All musicians I heard from, of all ages and genres, echoed what David, a retired choir member, summed up: “More financial support from the Government, Local Authorities, and the business community, to enable us to continue,” and, crucially, to “help find new audiences and members.” The Public Campaign for the Arts says local cultural venues must be protected, too.

Echo Outdoors concert, the final piece, ‘Nimrod’ by Elgar. Credit: Echo Ensemble

Earlier this month, a socially distanced orchestra gathered in a field in North London, with tables spread out in front of the ‘stage.’ The Echo Ensemble’s Noah Max said that the concert “serves a greater purpose, which is to inspire hope… In my world, every emotion has a soundtrack, and I think it’s fair to say this final piece we are going to perform for you is the sound of hope.” Before giving the downbeat to Elgar’s ‘Nimrod,’ he thanked the audience: “We couldn’t do it without you, you complete the circuit.”

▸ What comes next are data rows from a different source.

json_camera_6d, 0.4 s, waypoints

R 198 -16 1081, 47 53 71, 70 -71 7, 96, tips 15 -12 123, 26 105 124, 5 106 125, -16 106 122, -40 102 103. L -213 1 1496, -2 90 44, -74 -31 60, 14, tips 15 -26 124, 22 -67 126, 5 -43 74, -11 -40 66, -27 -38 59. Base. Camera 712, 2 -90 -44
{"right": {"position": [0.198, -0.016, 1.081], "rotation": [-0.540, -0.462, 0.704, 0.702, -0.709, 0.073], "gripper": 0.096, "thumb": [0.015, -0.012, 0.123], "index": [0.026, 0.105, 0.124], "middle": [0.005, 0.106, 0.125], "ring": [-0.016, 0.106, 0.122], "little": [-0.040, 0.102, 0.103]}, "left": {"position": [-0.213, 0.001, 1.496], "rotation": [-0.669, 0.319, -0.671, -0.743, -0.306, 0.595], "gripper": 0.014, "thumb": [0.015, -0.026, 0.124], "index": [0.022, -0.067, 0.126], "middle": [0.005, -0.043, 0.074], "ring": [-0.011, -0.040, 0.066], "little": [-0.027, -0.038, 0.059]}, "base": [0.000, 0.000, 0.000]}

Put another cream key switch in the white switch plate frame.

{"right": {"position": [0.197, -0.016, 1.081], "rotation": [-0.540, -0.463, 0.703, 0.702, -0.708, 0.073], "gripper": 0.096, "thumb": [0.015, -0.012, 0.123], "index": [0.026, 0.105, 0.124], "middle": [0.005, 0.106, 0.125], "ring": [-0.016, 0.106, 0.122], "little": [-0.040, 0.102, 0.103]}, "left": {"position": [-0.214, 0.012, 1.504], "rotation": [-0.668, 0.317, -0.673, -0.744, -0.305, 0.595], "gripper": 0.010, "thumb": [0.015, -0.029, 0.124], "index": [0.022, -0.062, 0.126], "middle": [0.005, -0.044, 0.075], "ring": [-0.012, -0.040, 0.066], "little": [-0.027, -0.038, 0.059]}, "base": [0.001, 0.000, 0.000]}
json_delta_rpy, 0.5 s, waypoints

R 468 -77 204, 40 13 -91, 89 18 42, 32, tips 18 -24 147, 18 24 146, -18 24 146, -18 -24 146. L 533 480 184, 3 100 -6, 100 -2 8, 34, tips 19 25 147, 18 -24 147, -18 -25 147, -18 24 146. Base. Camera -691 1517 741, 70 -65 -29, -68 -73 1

The video was captioned ‘The Music Makers,’ which Elgar wrote for an amassed gathering of orchestra and choir. The text of the work is from ‘Ode’ by Arthur O’Shaughnessy: “We are the music makers,/ And we are the dreamers of dreams,/ Wandering by lone sea-breakers,/ And sitting by desolate streams; —/ World-losers and world-forsakers,/ On whom the pale moon gleams:/ Yet we are the movers and shakers/ Of the world for ever, it seems.”